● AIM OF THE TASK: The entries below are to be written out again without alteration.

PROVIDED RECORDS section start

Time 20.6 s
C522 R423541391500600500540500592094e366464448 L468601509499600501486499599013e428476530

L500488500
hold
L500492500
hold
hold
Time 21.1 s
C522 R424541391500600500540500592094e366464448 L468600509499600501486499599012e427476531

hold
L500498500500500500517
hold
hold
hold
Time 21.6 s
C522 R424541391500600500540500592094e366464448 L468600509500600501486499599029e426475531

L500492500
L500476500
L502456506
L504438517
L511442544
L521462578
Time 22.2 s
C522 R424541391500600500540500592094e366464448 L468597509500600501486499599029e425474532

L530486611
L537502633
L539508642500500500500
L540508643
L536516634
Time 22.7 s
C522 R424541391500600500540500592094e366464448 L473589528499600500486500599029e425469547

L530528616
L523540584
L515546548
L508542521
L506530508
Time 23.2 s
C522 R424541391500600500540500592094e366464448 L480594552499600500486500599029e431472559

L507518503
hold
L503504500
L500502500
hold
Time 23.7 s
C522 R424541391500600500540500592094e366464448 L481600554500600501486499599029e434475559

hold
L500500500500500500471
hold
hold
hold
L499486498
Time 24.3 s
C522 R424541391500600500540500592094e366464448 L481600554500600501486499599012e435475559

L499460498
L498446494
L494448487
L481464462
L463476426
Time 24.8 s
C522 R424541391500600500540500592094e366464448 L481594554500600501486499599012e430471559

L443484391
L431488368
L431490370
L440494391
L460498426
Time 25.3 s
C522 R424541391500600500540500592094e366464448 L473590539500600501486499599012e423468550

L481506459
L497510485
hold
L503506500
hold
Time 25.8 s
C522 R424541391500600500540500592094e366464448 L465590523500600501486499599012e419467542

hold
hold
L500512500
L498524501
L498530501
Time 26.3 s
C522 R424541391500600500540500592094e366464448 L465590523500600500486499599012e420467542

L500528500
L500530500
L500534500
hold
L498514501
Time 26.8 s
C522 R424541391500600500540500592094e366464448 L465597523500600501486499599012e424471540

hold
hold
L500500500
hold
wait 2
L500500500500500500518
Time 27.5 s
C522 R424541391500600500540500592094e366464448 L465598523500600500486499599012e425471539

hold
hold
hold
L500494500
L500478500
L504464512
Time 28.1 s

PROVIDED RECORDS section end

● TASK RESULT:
Time 20.6 s
C522 R423541391500600500540500592094e366464448 L468601509499600501486499599013e428476530

L500488500
hold
L500492500
hold
hold
Time 21.1 s
C522 R424541391500600500540500592094e366464448 L468600509499600501486499599012e427476531

hold
L500498500500500500517
hold
hold
hold
Time 21.6 s
C522 R424541391500600500540500592094e366464448 L468600509500600501486499599029e426475531

L500492500
L500476500
L502456506
L504438517
L511442544
L521462578
Time 22.2 s
C522 R424541391500600500540500592094e366464448 L468597509500600501486499599029e425474532

L530486611
L537502633
L539508642500500500500
L540508643
L536516634
Time 22.7 s
C522 R424541391500600500540500592094e366464448 L473589528499600500486500599029e425469547

L530528616
L523540584
L515546548
L508542521
L506530508
Time 23.2 s
C522 R424541391500600500540500592094e366464448 L480594552499600500486500599029e431472559

L507518503
hold
L503504500
L500502500
hold
Time 23.7 s
C522 R424541391500600500540500592094e366464448 L481600554500600501486499599029e434475559

hold
L500500500500500500471
hold
hold
hold
L499486498
Time 24.3 s
C522 R424541391500600500540500592094e366464448 L481600554500600501486499599012e435475559

L499460498
L498446494
L494448487
L481464462
L463476426
Time 24.8 s
C522 R424541391500600500540500592094e366464448 L481594554500600501486499599012e430471559

L443484391
L431488368
L431490370
L440494391
L460498426
Time 25.3 s
C522 R424541391500600500540500592094e366464448 L473590539500600501486499599012e423468550

L481506459
L497510485
hold
L503506500
hold
Time 25.8 s
C522 R424541391500600500540500592094e366464448 L465590523500600501486499599012e419467542

hold
hold
L500512500
L498524501
L498530501
Time 26.3 s
C522 R424541391500600500540500592094e366464448 L465590523500600500486499599012e420467542

L500528500
L500530500
L500534500
hold
L498514501
Time 26.8 s
C522 R424541391500600500540500592094e366464448 L465597523500600501486499599012e424471540

hold
hold
L500500500
hold
wait 2
L500500500500500500518
Time 27.5 s
C522 R424541391500600500540500592094e366464448 L465598523500600500486499599012e425471539

hold
hold
hold
L500494500
L500478500
L504464512
Time 28.1 s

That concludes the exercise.